For the most part, each center manages by using the same set of metrics. We might refer to them differently…Is it Average Order Value or Average ticket? Do we track Revenue per Call Received or Answered?
A few of the standard metrics being:
On the sales side, we have Conversion (Sales) Abandonment (calls that didn’t get answered) AOV (Average order Value) RPC (Revenue per call) MER (Media Expense Ratio) etc…
On the customer service side, we have Re-order Conversion, Average talk time, Abandonment, AOV, Saves (Customers who were retained after requesting for refund/return) ASA (Average Speed of Answer)
As previously posted blog Where the rubber meets the road, discusses the hybrid employee solution, regardless of whether your employees occupy the seats on the sales side or the customer service side, the measures in which we track performance and success are and should always be the same.
With the technology of today, we have the data at our fingertips.
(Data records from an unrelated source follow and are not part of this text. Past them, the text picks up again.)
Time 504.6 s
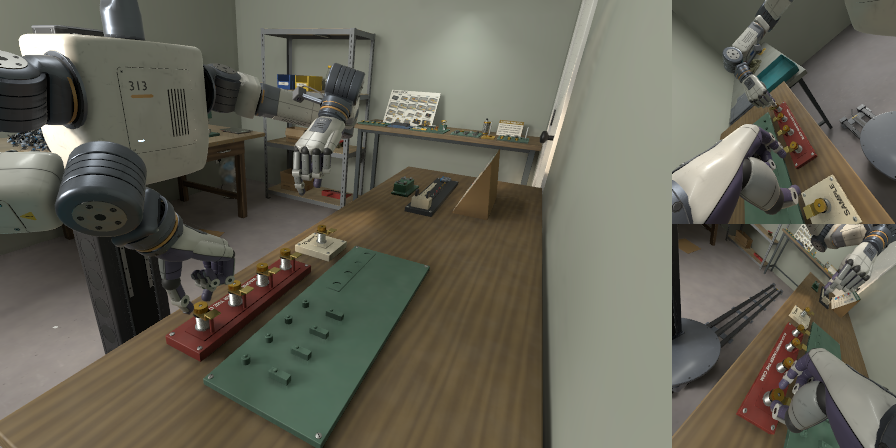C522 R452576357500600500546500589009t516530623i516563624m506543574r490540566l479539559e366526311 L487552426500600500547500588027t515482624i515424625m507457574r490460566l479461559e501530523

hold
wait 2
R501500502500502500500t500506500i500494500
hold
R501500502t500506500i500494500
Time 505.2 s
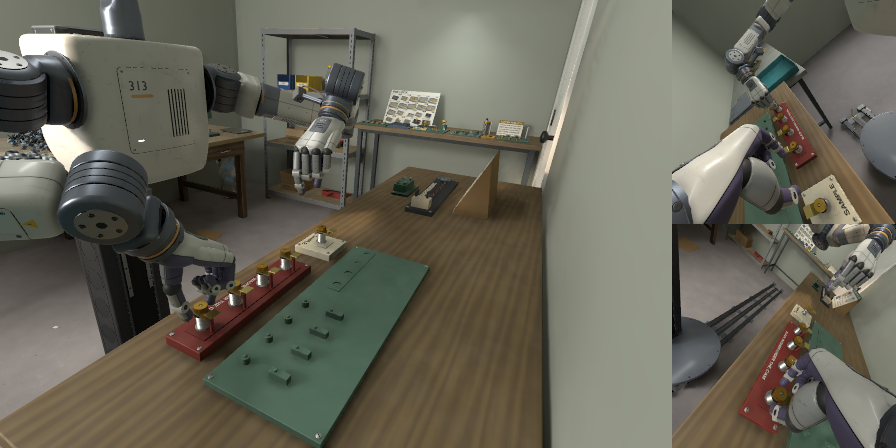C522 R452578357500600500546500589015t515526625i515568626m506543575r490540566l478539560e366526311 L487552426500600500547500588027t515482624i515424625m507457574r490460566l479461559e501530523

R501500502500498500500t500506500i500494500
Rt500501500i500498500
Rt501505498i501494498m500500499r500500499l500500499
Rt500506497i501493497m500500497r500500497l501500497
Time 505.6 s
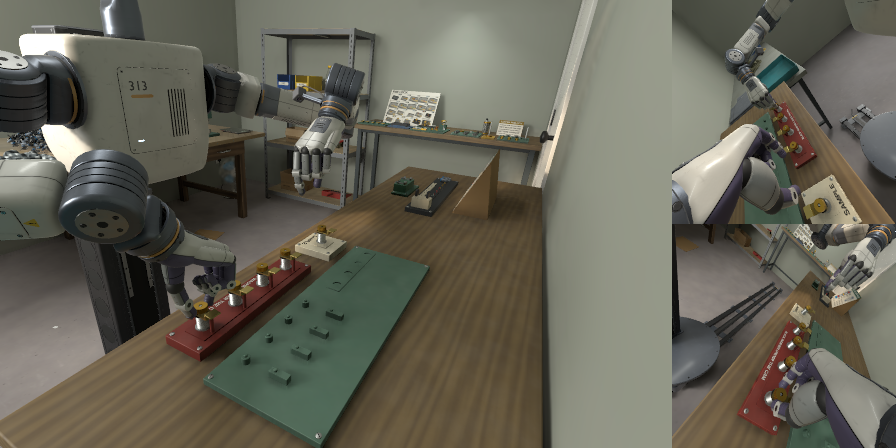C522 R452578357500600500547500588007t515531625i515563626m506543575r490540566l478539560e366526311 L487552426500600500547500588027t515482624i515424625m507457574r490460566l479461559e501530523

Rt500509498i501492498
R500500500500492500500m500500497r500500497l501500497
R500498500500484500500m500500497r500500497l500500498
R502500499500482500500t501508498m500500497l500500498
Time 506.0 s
Real time web reporting that can be so addicting we get caught sitting at our desks for hours just hitting the refresh button. Gone are the days where we have to request reports, and wait a significant amount of time to receive them before we can do our analysis on campaign A and campaign B. The secret of success isn’t whether we can get enough data to analyze anymore, but whether we can dissect the data, and whether we can trust it’s accurate and can we truly use this data to measure performance and implement changes. Are the call centers using the same definitions for short calls (is it under 30 seconds or under 26 seconds?) for our “apples to apples” comparison?
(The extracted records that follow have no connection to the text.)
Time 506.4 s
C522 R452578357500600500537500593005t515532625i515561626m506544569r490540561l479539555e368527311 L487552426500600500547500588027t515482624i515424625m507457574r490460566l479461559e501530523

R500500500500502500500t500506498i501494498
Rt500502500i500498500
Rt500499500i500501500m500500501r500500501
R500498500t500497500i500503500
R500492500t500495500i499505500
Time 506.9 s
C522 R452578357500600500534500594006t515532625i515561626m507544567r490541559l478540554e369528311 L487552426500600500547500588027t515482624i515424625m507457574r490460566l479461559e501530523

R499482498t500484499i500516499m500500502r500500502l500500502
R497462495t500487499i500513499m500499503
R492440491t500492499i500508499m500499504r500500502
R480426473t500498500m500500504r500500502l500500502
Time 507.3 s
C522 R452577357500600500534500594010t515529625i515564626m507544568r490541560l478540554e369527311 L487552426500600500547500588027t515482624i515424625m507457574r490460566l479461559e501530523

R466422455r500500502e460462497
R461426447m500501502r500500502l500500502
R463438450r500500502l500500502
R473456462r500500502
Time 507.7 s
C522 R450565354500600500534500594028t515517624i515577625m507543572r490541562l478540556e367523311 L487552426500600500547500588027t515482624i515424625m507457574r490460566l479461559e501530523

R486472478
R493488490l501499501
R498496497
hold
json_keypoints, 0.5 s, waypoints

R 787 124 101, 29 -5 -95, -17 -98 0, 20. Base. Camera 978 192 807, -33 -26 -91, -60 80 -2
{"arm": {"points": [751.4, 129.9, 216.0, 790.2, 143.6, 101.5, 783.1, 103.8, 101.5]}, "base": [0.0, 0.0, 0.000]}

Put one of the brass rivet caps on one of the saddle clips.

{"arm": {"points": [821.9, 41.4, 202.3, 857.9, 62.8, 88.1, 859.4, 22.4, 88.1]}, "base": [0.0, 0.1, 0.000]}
To be great at this business, you have to be a data geek. Just accept it now; it will be easier in the end. With all this visibility to data it can be easy for some managers and trainers to get lost in it. At first glance, it is impressive when the new hire trainer can tell you within a few moments, what the average order value was for the new hires for the past month and how many calls they dropped within that same time frame. If you want he can even give you these results by supplier, by day, by hour, by minute…Heck, I can get all these numbers myself in just a few clicks…..But what does all of this mean though? When you are drilling down to miniscule details of your metrics are you really getting the big picture?
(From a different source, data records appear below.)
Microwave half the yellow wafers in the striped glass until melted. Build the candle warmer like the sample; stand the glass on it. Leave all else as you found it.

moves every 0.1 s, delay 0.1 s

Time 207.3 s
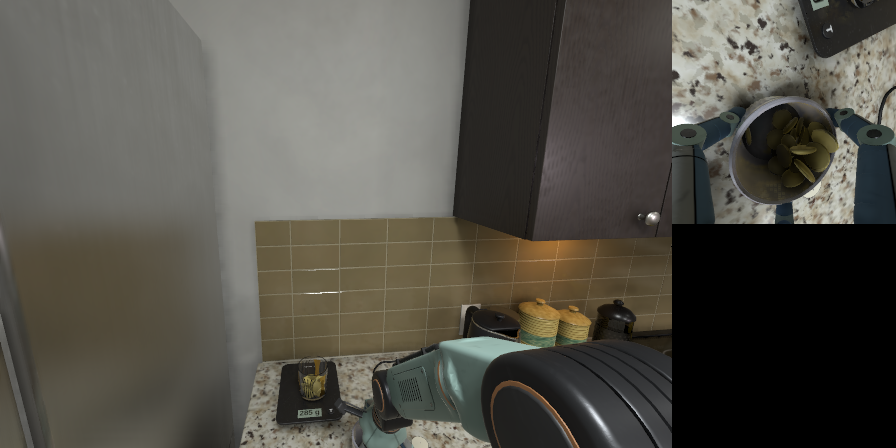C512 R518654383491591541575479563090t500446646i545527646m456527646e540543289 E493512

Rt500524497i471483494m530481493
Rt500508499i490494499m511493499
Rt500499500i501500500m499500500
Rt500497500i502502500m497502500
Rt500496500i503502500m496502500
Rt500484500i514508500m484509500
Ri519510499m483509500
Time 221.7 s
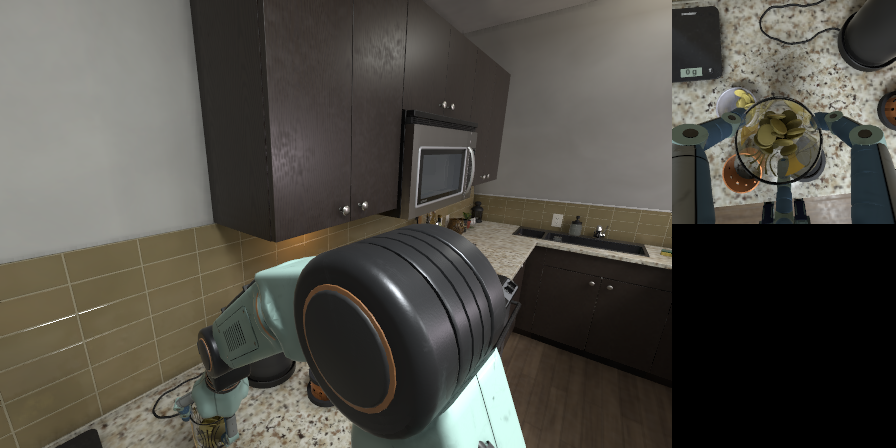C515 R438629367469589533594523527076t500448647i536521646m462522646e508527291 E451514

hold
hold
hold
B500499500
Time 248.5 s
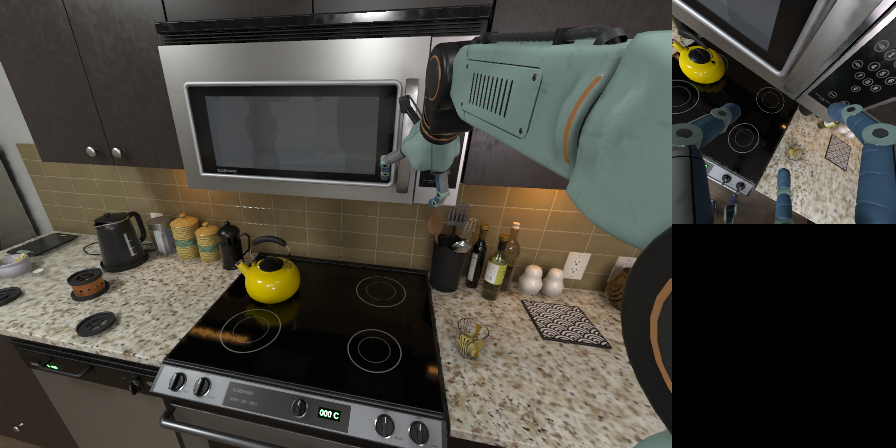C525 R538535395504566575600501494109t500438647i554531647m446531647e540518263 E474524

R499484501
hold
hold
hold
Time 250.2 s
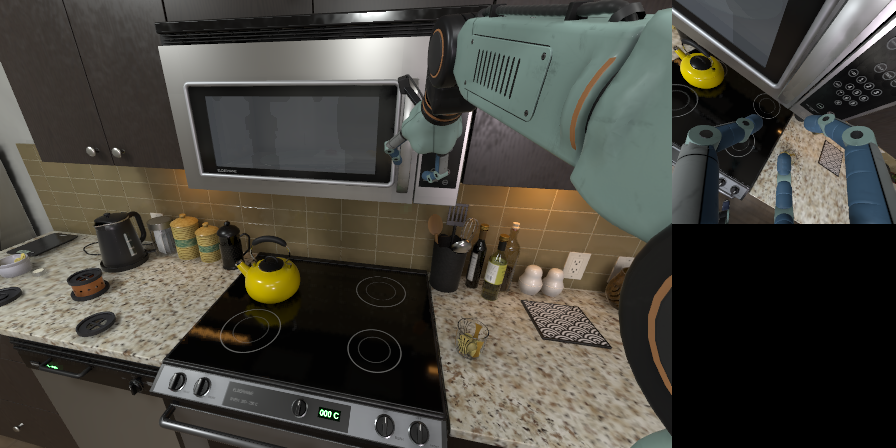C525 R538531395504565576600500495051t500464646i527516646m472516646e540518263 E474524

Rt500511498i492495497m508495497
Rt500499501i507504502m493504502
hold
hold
The sense of urgency becomes in getting the right metrics program in place so you can eventually understand the minimum number of measures that give you a clear understanding of the state of your company. It all comes down to a formula.
I read somewhere once that the average customer service department tracks at least 25 metrics. While each of these metrics may be useful to trend internally, tracking these items and having the data to support these metrics does not really answer the question how is my call center or company really doing? These 25 metrics make up a somewhat redundant list of statistics and can really be rolled up under 5 KPI’s (key performance indicators) 1) Cost per Call 2) Customer Satisfaction 3) First Call Resolution 4) Agent Utilization (what I like to refer to as BIS =butts in seats) and 5) Overall Call Center Performance
So why is less more in this case?
Defining goals for each KPI is critical in tracking call center performance. Having 5 performance metrics to manage instead of 25 definitely streamlines your process making it easier to:
1. Identify strengths and weaknesses within your department(s)
2. Provide necessary training and cross training for agents in opposing departments, as well as support to give your agents the power of knowledge.
3. Establish performance goals for both individual agents and as a team
4. Consider the potential benefits of introducing a performance based incentive plan to motivate and compensate your agents
5. Implement new processes and policies in place to overcome specific obstacles (IE talk time increased due to lack of training on a new order management system)
Once you have a set of measures that you can benchmark against other companies to understand where the existing opportunities lie and where you need to create opportunities to move toward, you are better positioned to add staff or other resources before you get caught short-handed.
Most importantly, once you have a grasp on the above, you have a solid platform for experimenting with the fundamental changes you make to your existing business operations. Only then can you accurately evaluate the effectiveness of the new approaches you take and be rid of the ones that don’t.